Pierce Moffett had known times (more than one, each one canceling all the former ones) when his need to go and knock on his own door had been so great, the bleak longing for things not to have turned out as they had so intense, that he was able to believe for a second or two that an exception to a universal one-way rule might be made just for him, since it was so clear what he ought to have done: not panic or dither or comically misunderstand or fall into mind-clouding passions, but to be temperate, fair, and wise. Of course and always, this involved not being himself as he had once been, but himself as he had later become, had become because of the very vicissitudes through which he had passed, on the very roads he had chosen or been forced along, suffering what he there suffered, learning what he learned.

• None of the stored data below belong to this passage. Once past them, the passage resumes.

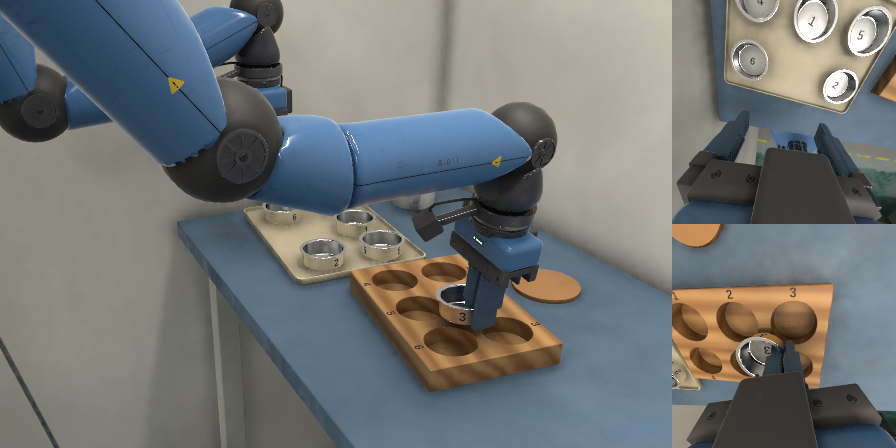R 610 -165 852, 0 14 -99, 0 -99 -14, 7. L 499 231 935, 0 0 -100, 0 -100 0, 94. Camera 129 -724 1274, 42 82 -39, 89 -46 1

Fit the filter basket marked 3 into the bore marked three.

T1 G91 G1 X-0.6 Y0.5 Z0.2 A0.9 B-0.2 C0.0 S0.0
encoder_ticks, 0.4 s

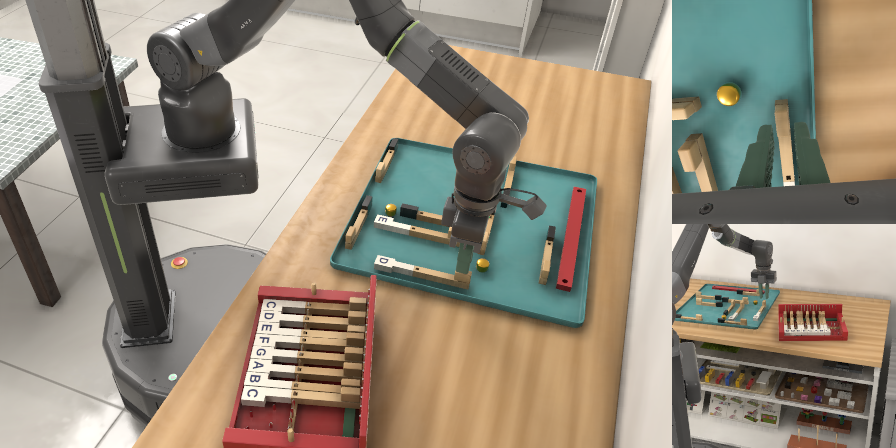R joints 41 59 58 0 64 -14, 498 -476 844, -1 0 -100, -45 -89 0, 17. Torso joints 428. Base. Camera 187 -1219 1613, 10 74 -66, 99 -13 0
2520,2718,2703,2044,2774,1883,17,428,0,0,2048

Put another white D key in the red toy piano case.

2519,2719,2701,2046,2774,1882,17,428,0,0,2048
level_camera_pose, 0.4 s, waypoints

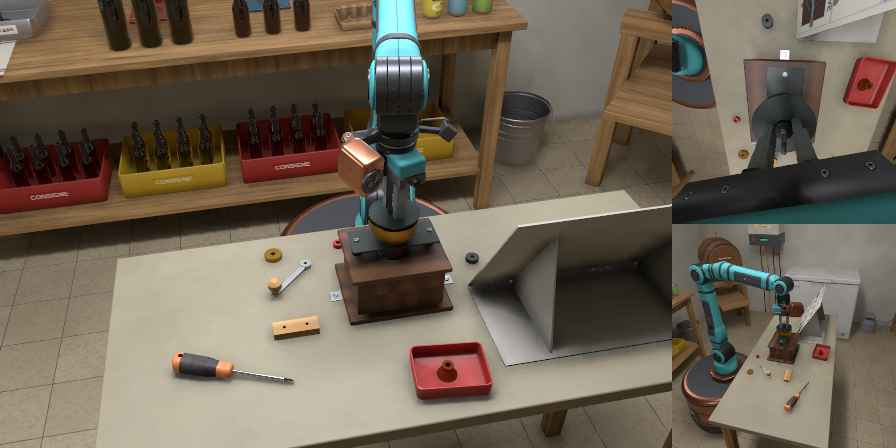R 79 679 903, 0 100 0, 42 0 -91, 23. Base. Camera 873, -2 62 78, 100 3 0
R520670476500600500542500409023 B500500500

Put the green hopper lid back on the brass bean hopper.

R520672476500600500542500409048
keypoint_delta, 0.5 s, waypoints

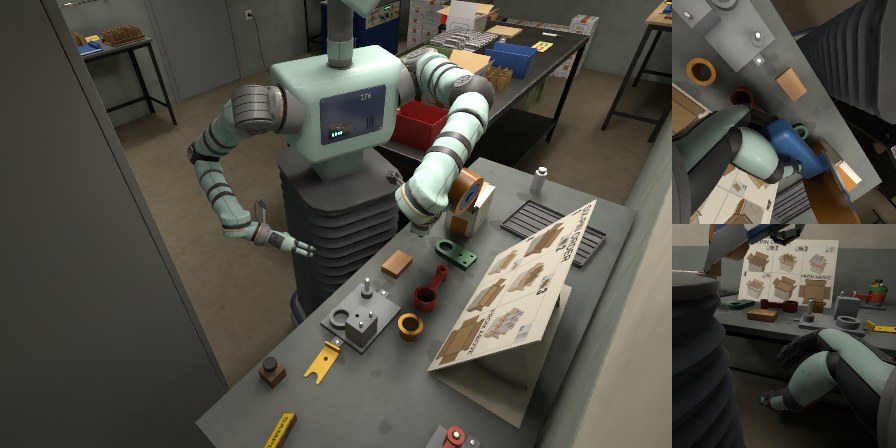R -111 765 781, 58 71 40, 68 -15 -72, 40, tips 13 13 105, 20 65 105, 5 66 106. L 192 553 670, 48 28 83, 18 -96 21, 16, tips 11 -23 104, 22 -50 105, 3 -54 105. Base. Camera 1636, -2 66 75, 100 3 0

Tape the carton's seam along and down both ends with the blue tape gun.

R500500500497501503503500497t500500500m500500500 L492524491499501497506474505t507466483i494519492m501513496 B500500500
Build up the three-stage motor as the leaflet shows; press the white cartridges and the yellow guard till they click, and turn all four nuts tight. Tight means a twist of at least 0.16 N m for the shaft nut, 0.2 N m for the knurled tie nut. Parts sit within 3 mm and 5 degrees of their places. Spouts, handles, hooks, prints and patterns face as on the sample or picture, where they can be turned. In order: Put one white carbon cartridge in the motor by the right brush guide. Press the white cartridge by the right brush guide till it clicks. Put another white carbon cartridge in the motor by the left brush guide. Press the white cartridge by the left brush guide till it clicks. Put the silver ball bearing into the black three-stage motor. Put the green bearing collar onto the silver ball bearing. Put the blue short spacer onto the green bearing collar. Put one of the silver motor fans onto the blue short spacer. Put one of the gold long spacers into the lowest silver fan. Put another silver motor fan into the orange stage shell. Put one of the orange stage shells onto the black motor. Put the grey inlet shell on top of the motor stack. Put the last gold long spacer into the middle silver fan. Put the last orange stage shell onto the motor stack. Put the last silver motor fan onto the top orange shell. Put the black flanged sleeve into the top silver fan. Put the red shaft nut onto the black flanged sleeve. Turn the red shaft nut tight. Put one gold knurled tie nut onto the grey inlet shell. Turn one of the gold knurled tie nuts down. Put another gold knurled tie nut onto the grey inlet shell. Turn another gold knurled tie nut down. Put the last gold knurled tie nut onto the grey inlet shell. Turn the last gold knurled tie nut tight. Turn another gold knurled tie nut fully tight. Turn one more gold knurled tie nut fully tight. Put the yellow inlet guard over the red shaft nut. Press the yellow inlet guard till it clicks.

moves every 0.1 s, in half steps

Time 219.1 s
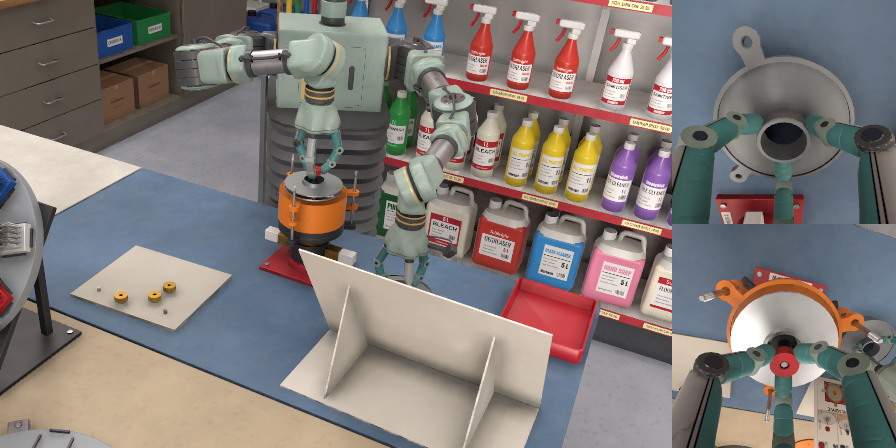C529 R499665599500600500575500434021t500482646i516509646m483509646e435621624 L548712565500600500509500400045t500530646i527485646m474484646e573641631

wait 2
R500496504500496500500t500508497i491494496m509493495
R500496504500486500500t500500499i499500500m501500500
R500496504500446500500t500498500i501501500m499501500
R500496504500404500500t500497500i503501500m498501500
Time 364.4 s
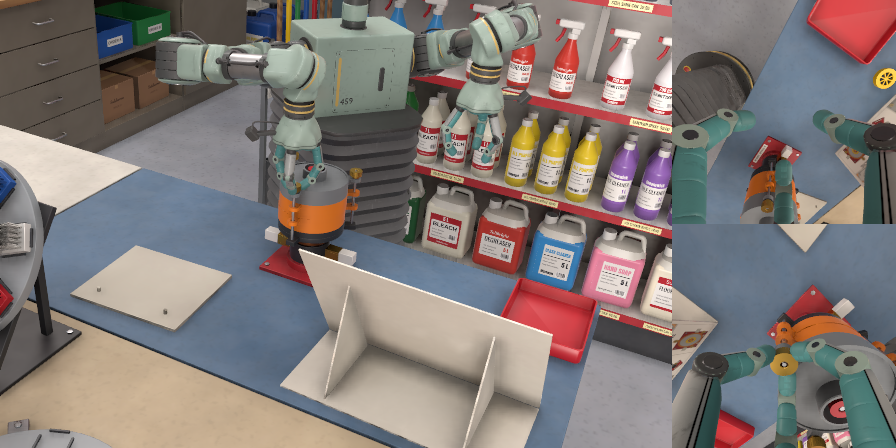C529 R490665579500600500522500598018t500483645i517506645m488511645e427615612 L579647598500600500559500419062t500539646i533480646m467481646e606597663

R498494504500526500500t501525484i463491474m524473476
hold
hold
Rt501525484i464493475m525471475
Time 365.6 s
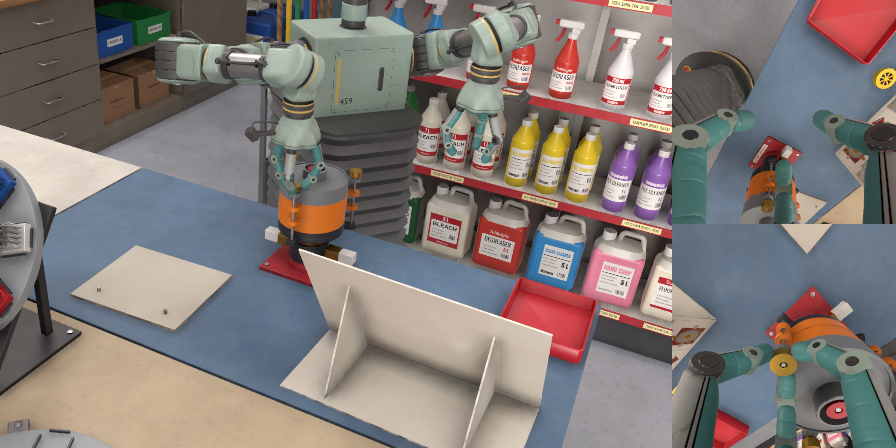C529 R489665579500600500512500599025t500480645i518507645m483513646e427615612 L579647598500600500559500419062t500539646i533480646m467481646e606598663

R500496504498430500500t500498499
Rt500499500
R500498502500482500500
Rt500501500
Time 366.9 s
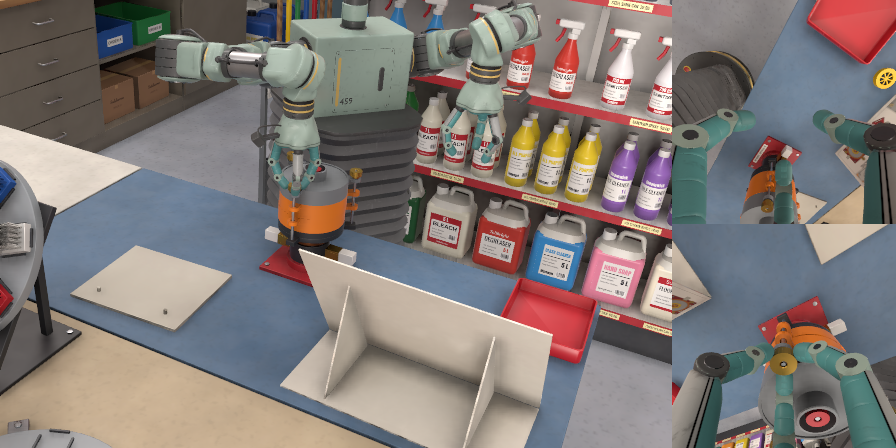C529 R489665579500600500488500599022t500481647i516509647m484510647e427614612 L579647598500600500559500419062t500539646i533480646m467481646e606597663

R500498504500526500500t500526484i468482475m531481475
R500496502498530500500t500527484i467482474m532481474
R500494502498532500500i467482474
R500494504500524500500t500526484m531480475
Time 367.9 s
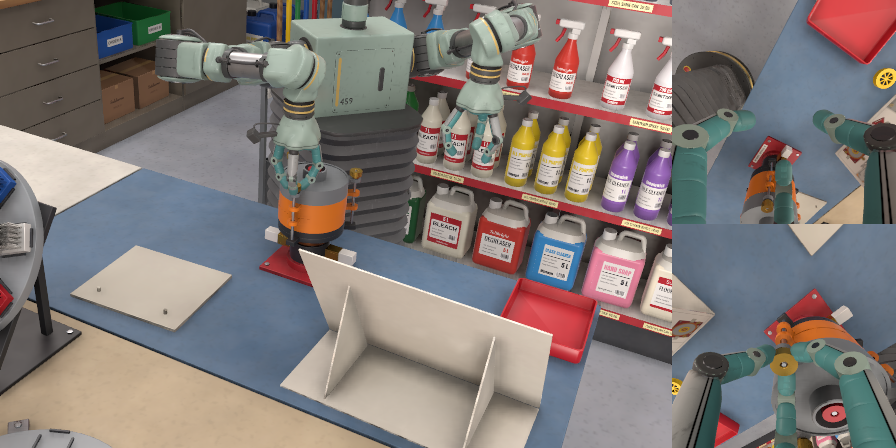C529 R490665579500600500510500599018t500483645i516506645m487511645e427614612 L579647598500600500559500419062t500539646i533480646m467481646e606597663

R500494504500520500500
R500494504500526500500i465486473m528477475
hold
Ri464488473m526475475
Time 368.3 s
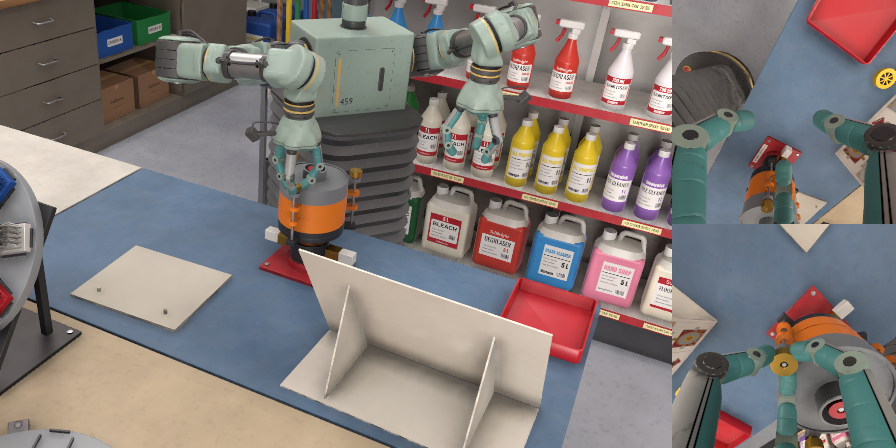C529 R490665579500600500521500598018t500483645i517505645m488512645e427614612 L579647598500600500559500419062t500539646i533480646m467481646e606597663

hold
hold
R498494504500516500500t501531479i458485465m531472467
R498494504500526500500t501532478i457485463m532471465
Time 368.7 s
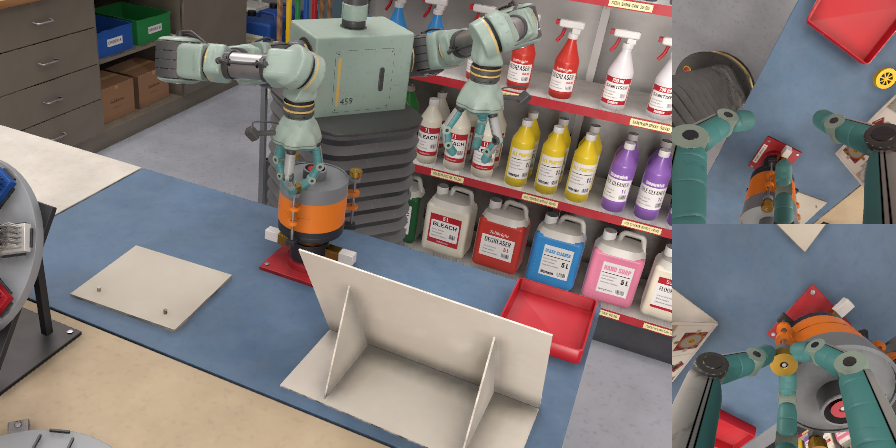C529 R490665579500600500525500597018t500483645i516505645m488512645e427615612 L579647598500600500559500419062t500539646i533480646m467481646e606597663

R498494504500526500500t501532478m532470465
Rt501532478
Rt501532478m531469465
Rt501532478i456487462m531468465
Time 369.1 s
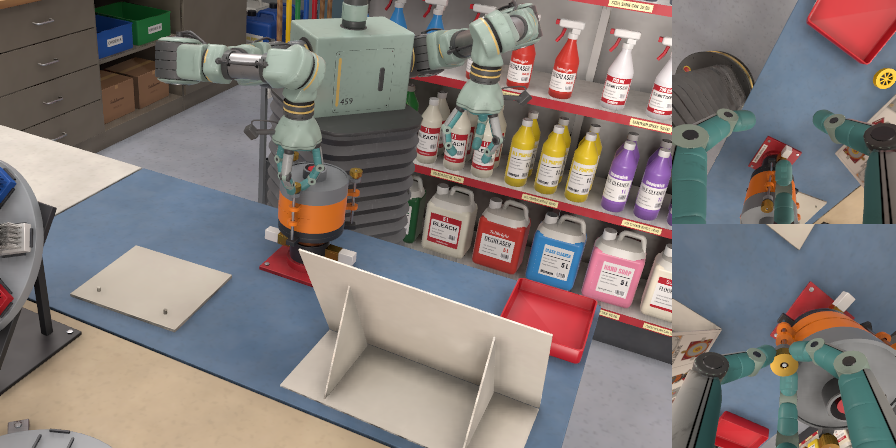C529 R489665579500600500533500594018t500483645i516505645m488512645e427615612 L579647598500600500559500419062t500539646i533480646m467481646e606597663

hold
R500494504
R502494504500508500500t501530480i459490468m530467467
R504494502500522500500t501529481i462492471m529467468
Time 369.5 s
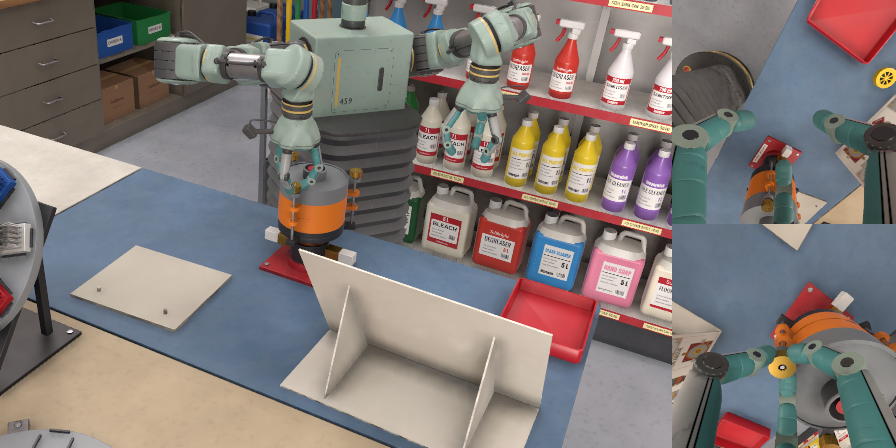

Now he was older than his father had been when he blew the question about the Samian letter on network television; he had long ago wished his last desperate with-all-his-heart wish. He did know very well that he would die, and he knew what was still left for him to do so that he might earn that death. He wouldn't go back if he could. And yet he was still one who spent or wasted much mental time in reviewing past choices and chances, even without that irritable striving toward correcting them. He did it with events in history, he did it with the lives of his parents, with his own life too: tugging on the infinite lines, to see what he might have caught instead. And the place he now was—the place he had come to—was the right place to ponder: the things he once did that he should not have done, the things he should have done and did not do. Years could be spent here in the contemplation.
Pierce lifted his eyes from his endless copy work, and fetched breath. It was spring, and opalescent buds were visible on the twig tips of the espaliered shrubs that branched and rebranched across the walls of the walled garden outside his door, a garden no bigger than the little room he sat in.